The following is the way I run it. The very large number for batch size is to force all epochs to only do 1 batch (i.e., a hacky way to disable minibatching). pwd
works for workspace because this is an NFS filesystem. I am running on a supercomputing cluster with IP addresses to reserved machines specified manually in the ip_config file. This run uses 2 machines.
export EP=5
python3 ../../../../tools/launch.py \
--workspace `pwd` \
--num_trainers 2 \
--num_samplers 1 \
--num_servers 2 \
--ip_config ip_config.txt \
--part_config data/reddit.json \
"python3 train_dist.py --graph_name reddit --ip_config ip_config.txt --num_servers 2 --num_epochs ${EP} --batch_size 100000000000 --batch_size_eval 10000000000000 --log_every 1 --eval_every ${EP} --num_workers 1"
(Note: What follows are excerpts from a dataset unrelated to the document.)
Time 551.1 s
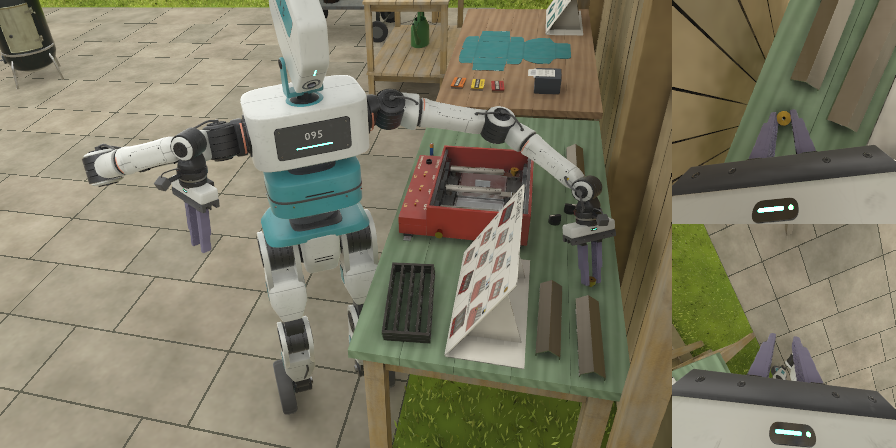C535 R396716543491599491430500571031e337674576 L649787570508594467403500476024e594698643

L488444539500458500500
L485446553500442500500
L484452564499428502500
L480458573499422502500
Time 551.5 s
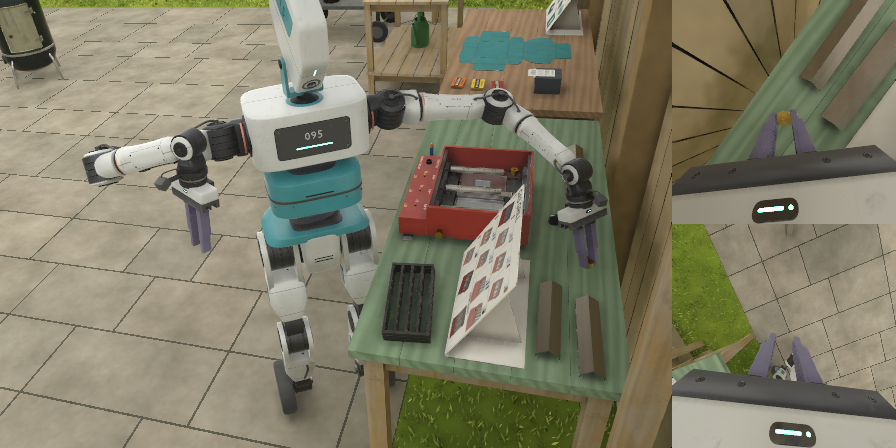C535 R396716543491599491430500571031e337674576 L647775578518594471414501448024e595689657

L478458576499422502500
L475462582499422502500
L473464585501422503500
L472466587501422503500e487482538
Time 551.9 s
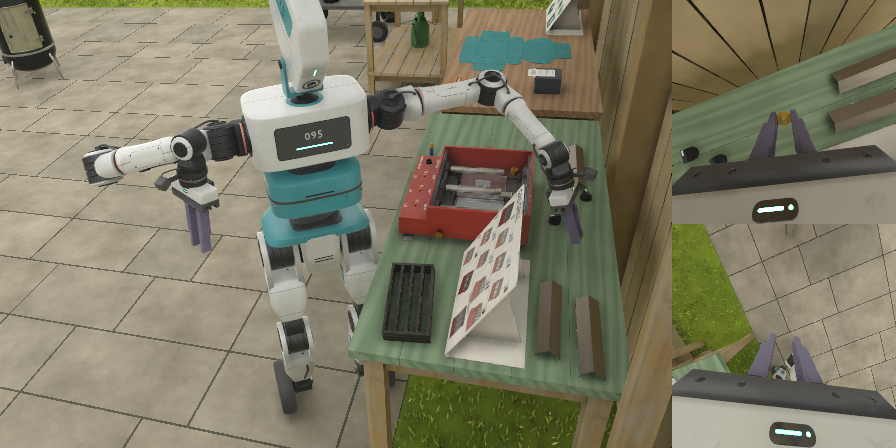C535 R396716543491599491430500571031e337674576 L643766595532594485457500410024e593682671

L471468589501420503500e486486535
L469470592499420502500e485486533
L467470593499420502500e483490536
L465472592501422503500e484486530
The training goes through as expected, but the execution runs into a problem when it calls evaluate on the val/test set.
.
.
.
.
Part 3 | Epoch 00004 | Step 00000 | Loss 4.5915 | Train Acc 0.0318 | Speed (samples/sec) 8171.7384 | GPU 0.0 MB | time 4.200 s
Part 3, Epoch Time(s): 7.8217, sample+data_copy: 3.5985, forward: 3.6194, backward: 0.5795, update: 0.0013, #seeds: 38357, #inputs: 181420
Total training time is 43.70542502403259
|V|=232965, eval batch size: 10000000000000
|V|=232965, eval batch size: 10000000000000
|V|=232965, eval batch size: 10000000000000
|V|=232965, eval batch size: 10000000000000
0it [00:00, ?it/s]
1it [00:53, 53.43s/it]
1it [00:54, 54.48s/it]
|V|=232965, eval batch size: 10000000000000
|V|=232965, eval batch size: 10000000000000
0it [00:00, ?it/s]
|V|=232965, eval batch size: 10000000000000
|V|=232965, eval batch size: 10000000000000
1it [00:52, 52.83s/it]
1it [00:54, 54.20s/it]
0it [00:00, ?it/s]
1it [00:08, 8.28s/it]
1it [00:08, 8.47s/it]
1it [00:08, 8.90s/it]
1it [00:08, 8.95s/it]
val tensor(324.) 5957
val tensor(1072.) 5958
val tensor(1068.) 5958
test tensor(2449.) 13926
Part 1, Val Acc 0.1793, Test Acc 0.1759, time: 63.5644
Machine (1) client (6) connect to server successfuly!
Using backend: pytorch
Machine (1) client (4) connect to server successfuly!
Using backend: pytorch
Machine (0) client (1) connect to server successfuly!
Using backend: pytorch
Machine (0) client (0) connect to server successfuly!
Using backend: pytorch
As you can see, it gets stuck on the validate/test evaluate call. It seems one partition is able to make it through, but the others are either stuck or running for a very long time.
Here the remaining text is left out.